An Open Letter to Rivers Cuomo
Attn: Rivers Cuomo, frontman of the alternative rock band named Weezer:
I have written enough about you in recent months. But after having the opportunity to watch you and your outfit perform a special Halloween show at the Hammerstein Ballroom in New York this past Saturday (Oct. 31), I came to the conclusion that at least one more posting of my written thoughts was necessary.
That's because, Rivers, though I still believe your band's latest studio effort, Raditude, is absolutely atrocious and a mockery of all things music, I totally get what you're doing now. You're still one hell of a musician, Rivers, as is your band. After all, this was particularly demonstrated this past Saturday night when you guys ripped through an 80-minute set of fan favorites, covers, and a few new songs that, in the end, actually proved to be quite captivating. Your vocals were as strong as ever, while your bandmates musicianship sounded as tight and crisp as it did the moment I first turned on The Green Album way back when.

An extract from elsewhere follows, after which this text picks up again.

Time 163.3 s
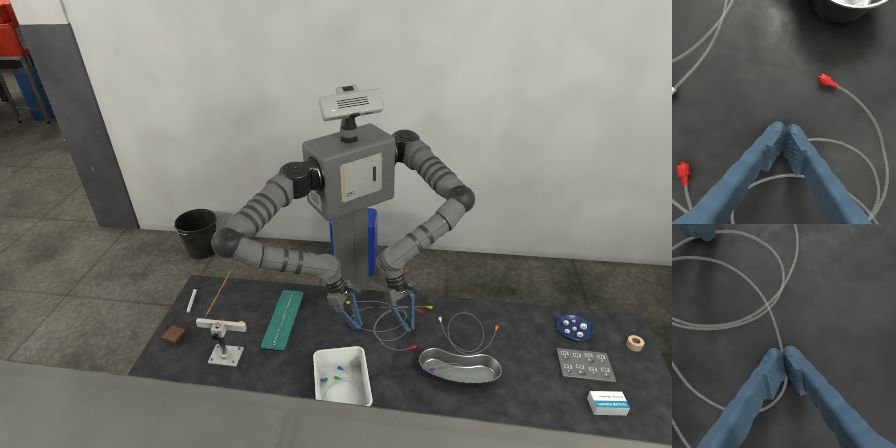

So, it's not the talent that is the problem, nor is it your writing. Because, upon further review of Raditude, even if your lyrics are completely mind-numbingly (in a bad way!) inane -- "Monday to Sunday I hit all the clubs /And everybody know me when I pull up/I got the real big posse with me, yeah I'm deep/And if u lookin for me I'm in vip" -- you still master the hook, and as that aforementioned performance again conveyed, you are as witty as ever. You dressed up like an insect for pete's sake!
So, what is the problem? Actually, I'm not even sure I'd call it a problem. Perhaps, it's more of a transformation. The Rivers Cuomo of the Pinkerton era -- the smart, thoughtful, at-times-bitter, at-times-playful but never over-the-top- in-any-one-area Cuomo -- is no longer the Rivers Cuomo currently residing inside that 39-year-old, messy-haired New York native. No, the Rivers Cuomo currently present is one who would rather collaborate with Lil Wayne, have Rainn Wilson pick his album title, and write lyrics about how The Girl Got Hot. It is not that Rivers Cuomo got any less smart, any less thoughtful, or any less talented. No, he is just a different type of musician now, one all about having fun and doing it in any and every way possible -- as the Halloween performance illustrated, this includes jumping on a trampoline and having Leighton Meester duet on If You're Wondering.

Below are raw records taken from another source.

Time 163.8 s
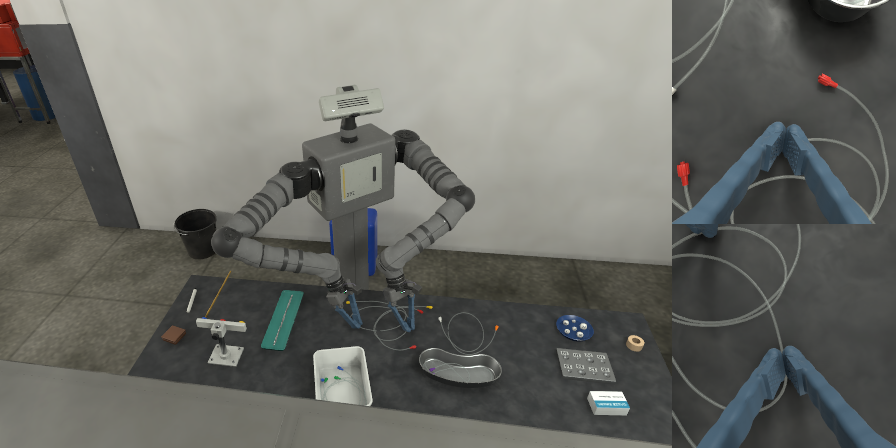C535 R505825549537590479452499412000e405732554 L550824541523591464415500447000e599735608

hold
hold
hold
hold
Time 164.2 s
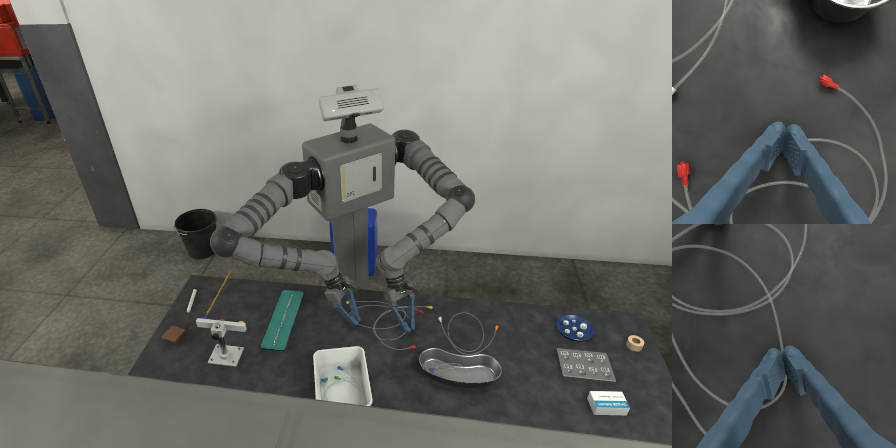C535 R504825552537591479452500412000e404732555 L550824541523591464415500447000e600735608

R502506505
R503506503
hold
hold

Is this a bad thing? I guess it truly depends on who you ask. For some, like yours truly, your transformation has resulted in three albums of hilariously dreadful tunes that make one cringe when one consider this is the same man who crafted Maladroit. But in another sense, for those who aren't jaded music critics and can actually appreciate the simple things in life, your transformation hasn't actually had much of an impact at all. It's still Weezer sounding like Weezer, just a bit more sillier.
So, while I'll probably still end each Weezer sentence with "they suck now," I'll be sure to remember that whatever the future holds for Rivers and Co, it is just the result of a musician who has seen and done everything a musician could have seen and done over the last 15 years, and is finally doing what he wants to do. In this case, it includes wearing snuggies and putting leaping dogs on his newest album's cover.